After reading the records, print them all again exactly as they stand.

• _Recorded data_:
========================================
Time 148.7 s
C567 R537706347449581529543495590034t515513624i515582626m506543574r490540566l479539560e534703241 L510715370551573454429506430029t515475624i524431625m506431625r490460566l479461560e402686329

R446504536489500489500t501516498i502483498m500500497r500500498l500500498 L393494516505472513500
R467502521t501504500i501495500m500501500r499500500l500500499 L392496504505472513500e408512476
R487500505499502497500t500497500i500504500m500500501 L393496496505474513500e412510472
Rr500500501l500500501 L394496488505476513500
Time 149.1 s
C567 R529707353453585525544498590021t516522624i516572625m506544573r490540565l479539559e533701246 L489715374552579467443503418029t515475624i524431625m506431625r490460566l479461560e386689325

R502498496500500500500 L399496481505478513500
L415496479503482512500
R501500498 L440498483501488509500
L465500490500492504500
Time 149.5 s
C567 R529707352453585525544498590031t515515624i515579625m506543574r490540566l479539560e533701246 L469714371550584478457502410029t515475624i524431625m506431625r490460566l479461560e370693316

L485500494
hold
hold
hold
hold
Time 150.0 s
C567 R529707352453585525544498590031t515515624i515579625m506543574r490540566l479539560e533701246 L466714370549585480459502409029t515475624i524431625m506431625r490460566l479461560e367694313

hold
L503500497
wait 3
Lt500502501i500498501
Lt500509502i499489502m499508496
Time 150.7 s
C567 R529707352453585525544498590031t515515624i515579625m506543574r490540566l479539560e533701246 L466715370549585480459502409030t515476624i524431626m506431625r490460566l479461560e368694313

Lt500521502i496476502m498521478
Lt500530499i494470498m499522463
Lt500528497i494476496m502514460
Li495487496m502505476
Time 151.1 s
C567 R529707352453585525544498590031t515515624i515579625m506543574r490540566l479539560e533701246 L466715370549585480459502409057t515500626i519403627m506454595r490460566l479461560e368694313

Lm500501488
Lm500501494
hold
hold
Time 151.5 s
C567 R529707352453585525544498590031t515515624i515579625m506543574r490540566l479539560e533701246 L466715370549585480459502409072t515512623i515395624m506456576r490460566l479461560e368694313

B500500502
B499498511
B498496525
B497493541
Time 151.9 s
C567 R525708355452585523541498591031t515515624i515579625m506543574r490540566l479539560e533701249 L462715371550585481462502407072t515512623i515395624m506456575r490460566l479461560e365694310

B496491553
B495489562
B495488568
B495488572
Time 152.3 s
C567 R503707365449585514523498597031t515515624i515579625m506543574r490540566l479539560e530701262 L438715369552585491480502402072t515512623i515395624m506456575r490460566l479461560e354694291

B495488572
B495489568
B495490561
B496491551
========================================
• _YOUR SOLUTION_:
Time 148.7 s
C567 R537706347449581529543495590034t515513624i515582626m506543574r490540566l479539560e534703241 L510715370551573454429506430029t515475624i524431625m506431625r490460566l479461560e402686329

R446504536489500489500t501516498i502483498m500500497r500500498l500500498 L393494516505472513500
R467502521t501504500i501495500m500501500r499500500l500500499 L392496504505472513500e408512476
R487500505499502497500t500497500i500504500m500500501 L393496496505474513500e412510472
Rr500500501l500500501 L394496488505476513500
Time 149.1 s
C567 R529707353453585525544498590021t516522624i516572625m506544573r490540565l479539559e533701246 L489715374552579467443503418029t515475624i524431625m506431625r490460566l479461560e386689325

R502498496500500500500 L399496481505478513500
L415496479503482512500
R501500498 L440498483501488509500
L465500490500492504500
Time 149.5 s
C567 R529707352453585525544498590031t515515624i515579625m506543574r490540566l479539560e533701246 L469714371550584478457502410029t515475624i524431625m506431625r490460566l479461560e370693316

L485500494
hold
hold
hold
hold
Time 150.0 s
C567 R529707352453585525544498590031t515515624i515579625m506543574r490540566l479539560e533701246 L466714370549585480459502409029t515475624i524431625m506431625r490460566l479461560e367694313

hold
L503500497
wait 3
Lt500502501i500498501
Lt500509502i499489502m499508496
Time 150.7 s
C567 R529707352453585525544498590031t515515624i515579625m506543574r490540566l479539560e533701246 L466715370549585480459502409030t515476624i524431626m506431625r490460566l479461560e368694313

Lt500521502i496476502m498521478
Lt500530499i494470498m499522463
Lt500528497i494476496m502514460
Li495487496m502505476
Time 151.1 s
C567 R529707352453585525544498590031t515515624i515579625m506543574r490540566l479539560e533701246 L466715370549585480459502409057t515500626i519403627m506454595r490460566l479461560e368694313

Lm500501488
Lm500501494
hold
hold
Time 151.5 s
C567 R529707352453585525544498590031t515515624i515579625m506543574r490540566l479539560e533701246 L466715370549585480459502409072t515512623i515395624m506456576r490460566l479461560e368694313

B500500502
B499498511
B498496525
B497493541
Time 151.9 s
C567 R525708355452585523541498591031t515515624i515579625m506543574r490540566l479539560e533701249 L462715371550585481462502407072t515512623i515395624m506456575r490460566l479461560e365694310

B496491553
B495489562
B495488568
B495488572
Time 152.3 s
C567 R503707365449585514523498597031t515515624i515579625m506543574r490540566l479539560e530701262 L438715369552585491480502402072t515512623i515395624m506456575r490460566l479461560e354694291

B495488572
B495489568
B495490561
B496491551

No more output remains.